After a successful Society conference, the IR community has returned to the familiar challenges from politics, regulation and markets. Richard Davies reviews the trends, particularly in corporate governance.
The IR Society conference in June affirmed several of the trends long discussed in this column:
- the rise of passive investment, leading to the increasing importance of ESG issues to the working lives of IROs;
- the changing qualities of the sell-side and buy-side as MiFID II finally starts to bite;
- the challenge for public companies to find capital in an equity market which no longer supports them as it used to do;
- the shrinking of public equity in terms of number of companies listed in the UK and beyond; and
- the difficulties of squaring sustainability with the continued quest for growth.
As ever, it was easier to pose the question than find the answer but at least there was lively debate and the will to keep on trying to find the solution.
Like many others, I was struck by the impression of the IR profession in the UK being placed at the centre of capital market changes, good and bad, but also as reactive and informed by the wider economic and political realities of the current situation.
It seemed difficult to posit any way forward on any issue when our general future as a nation remains, to use that now hackneyed adjective, uncertain. In a world where our potential (and, as I type, seemingly likely if only perhaps initially for a few short days) future prime minister, has given an expletive-led rant about British business, it is difficult for any profession to imagine its future or set itself any goals.
We find ourselves in a perfect storm of regulatory change, structural shifts in markets and an increasing focus on non- directly financial issues such as sustainability, which were until only recently viewed as niche and marginal.
The governance debate
Life has become more difficult for the IRO but the new paradigm also brings new opportunities. As discussed in previous columns, this is a chance for IROs to take charge of the governance and wider ESG story at public companies and make IR a wider brief, the hub of how companies explain themselves to the markets.

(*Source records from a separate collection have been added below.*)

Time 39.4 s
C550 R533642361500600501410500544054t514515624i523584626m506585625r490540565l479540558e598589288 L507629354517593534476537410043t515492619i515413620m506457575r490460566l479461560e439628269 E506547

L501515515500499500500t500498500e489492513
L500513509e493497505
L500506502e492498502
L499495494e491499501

We know increasing numbers of IROs are seeing themselves as the centre of the governance debates at their companies, working with their company secretary teams to produce the best outcomes at AGMs (by way of consolidated outreach campaigns to portfolio and governance fund managers and analysts at both active and passive managers), ensuring that the reporting on non-financial metrics and general ESG issues is to the highest quality and appropriately focused, and building towards a situation where investors believe that ESG concerns are ‘baked-in’ to the business in terms of board conviction.
Of course, boards have to believe in all this for this to really work but there has been a major shift in attitudes in recent years, driven by the realisation that not only do increasing numbers of investors take these issues seriously but also that their own roles are at stake in the new harsh world of annual re-election.
The challenges of ESG
ESG has seriously gone mainstream and so quickly – the rate of change of uplift of interest in this issue in IR in the UK is phenomenal (as witnessed by our recent conference). The challenges of the industry remain:
- the lack of a common measurement of value (which would help develop the theory of social accounting and provide a quantitative financial modelling scenario);
- the over-abundance of rating agencies whose similar questionnaires clog up the inboxes of UK plc;
- the reliance (whatever they may say) of investors on ratings agencies to influence investment decisions, with the unintended consequence of box- ticking having significant power over the life of the company potentially;
- the lack of a centralised common format for ESG reporting which encourages multiple overlapping data points for similar data categories with correlated time-wasting by companies filling out forms;
- the lack of a regulated framework within which rating agencies should operate, other than the generic market regime, which can produce market distortions not helpful to either issuers or investors; and
- the trend towards process becoming more important than insight, with safety found by companies in boiler-plate disclosure and investors moving more to an AI investment approach based on a quantitative rating of company behaviour.
We are still in the early days of ESG. The sector and issuers are still finding their feet, both in terms of understanding what should be reported and how. Given that some of the issues in the space have become partly political – the current emphasis by the government on the application of Section 172 of the Companies Act being a good example – these are debates that are only beginning. It is very sad therefore that during these turbulent times, one of the wisest minds of the governance world, Peter Montagnon, has recently suddenly passed away. As one of the godfathers of UK governance, Peter could always be relied upon to provide honest, intellectually robust and always useful insights into how the sector should develop.
A dear friend and a member of my company’s advisory board, I treasured his wit and grace, and I shall miss him deeply. I dedicate this piece of writing to Peter and give thanks for his contribution to our industry in ways we have yet to understand fully. May he rest in peace.